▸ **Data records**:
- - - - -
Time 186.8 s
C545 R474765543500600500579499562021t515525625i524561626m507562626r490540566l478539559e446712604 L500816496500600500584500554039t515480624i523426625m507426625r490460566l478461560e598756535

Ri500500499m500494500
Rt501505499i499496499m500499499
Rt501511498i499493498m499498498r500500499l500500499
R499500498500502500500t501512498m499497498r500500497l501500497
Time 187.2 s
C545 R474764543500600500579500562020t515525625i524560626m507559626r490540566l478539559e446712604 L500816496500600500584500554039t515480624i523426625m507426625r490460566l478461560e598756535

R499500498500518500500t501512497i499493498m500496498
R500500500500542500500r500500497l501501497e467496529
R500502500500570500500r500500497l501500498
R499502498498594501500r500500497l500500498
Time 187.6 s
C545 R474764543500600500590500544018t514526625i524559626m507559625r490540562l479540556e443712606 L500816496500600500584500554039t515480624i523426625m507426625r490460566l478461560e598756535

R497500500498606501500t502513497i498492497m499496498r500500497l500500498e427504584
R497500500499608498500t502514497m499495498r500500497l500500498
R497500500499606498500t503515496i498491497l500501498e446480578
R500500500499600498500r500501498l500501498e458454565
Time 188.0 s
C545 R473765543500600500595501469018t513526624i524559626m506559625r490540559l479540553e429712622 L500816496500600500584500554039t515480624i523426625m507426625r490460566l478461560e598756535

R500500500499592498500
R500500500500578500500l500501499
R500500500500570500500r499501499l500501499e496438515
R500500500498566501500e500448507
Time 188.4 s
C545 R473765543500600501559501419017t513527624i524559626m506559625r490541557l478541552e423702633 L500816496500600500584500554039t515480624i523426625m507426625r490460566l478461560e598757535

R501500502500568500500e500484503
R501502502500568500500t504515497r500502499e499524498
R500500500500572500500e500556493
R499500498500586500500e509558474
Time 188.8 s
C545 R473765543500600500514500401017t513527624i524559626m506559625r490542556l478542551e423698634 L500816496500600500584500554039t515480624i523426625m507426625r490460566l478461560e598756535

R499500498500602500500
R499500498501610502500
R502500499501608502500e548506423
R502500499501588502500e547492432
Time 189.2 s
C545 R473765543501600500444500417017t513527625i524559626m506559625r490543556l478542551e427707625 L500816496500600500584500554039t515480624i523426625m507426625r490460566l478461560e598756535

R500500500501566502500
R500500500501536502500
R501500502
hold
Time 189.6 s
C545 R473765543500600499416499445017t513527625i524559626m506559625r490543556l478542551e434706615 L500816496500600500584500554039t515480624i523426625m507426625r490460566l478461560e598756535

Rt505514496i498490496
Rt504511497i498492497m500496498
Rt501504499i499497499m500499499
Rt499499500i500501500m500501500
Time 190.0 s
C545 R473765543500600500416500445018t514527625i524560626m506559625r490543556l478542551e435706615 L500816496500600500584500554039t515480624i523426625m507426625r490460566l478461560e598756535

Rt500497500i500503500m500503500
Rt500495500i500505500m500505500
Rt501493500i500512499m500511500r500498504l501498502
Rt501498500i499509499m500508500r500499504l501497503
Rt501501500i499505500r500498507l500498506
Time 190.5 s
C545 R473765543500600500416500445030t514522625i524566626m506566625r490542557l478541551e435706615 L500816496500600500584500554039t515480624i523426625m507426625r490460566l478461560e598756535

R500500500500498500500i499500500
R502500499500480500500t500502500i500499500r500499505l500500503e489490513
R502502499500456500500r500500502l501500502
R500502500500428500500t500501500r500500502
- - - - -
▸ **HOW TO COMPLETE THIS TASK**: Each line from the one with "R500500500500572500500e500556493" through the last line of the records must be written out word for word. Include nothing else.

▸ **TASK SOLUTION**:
R500500500500572500500e500556493
R499500498500586500500e509558474
Time 188.8 s
C545 R473765543500600500514500401017t513527624i524559626m506559625r490542556l478542551e423698634 L500816496500600500584500554039t515480624i523426625m507426625r490460566l478461560e598756535

R499500498500602500500
R499500498501610502500
R502500499501608502500e548506423
R502500499501588502500e547492432
Time 189.2 s
C545 R473765543501600500444500417017t513527625i524559626m506559625r490543556l478542551e427707625 L500816496500600500584500554039t515480624i523426625m507426625r490460566l478461560e598756535

R500500500501566502500
R500500500501536502500
R501500502
hold
Time 189.6 s
C545 R473765543500600499416499445017t513527625i524559626m506559625r490543556l478542551e434706615 L500816496500600500584500554039t515480624i523426625m507426625r490460566l478461560e598756535

Rt505514496i498490496
Rt504511497i498492497m500496498
Rt501504499i499497499m500499499
Rt499499500i500501500m500501500
Time 190.0 s
C545 R473765543500600500416500445018t514527625i524560626m506559625r490543556l478542551e435706615 L500816496500600500584500554039t515480624i523426625m507426625r490460566l478461560e598756535

Rt500497500i500503500m500503500
Rt500495500i500505500m500505500
Rt501493500i500512499m500511500r500498504l501498502
Rt501498500i499509499m500508500r500499504l501497503
Rt501501500i499505500r500498507l500498506
Time 190.5 s
C545 R473765543500600500416500445030t514522625i524566626m506566625r490542557l478541551e435706615 L500816496500600500584500554039t515480624i523426625m507426625r490460566l478461560e598756535

R500500500500498500500i499500500
R502500499500480500500t500502500i500499500r500499505l500500503e489490513
R502502499500456500500r500500502l501500502
R500502500500428500500t500501500r500500502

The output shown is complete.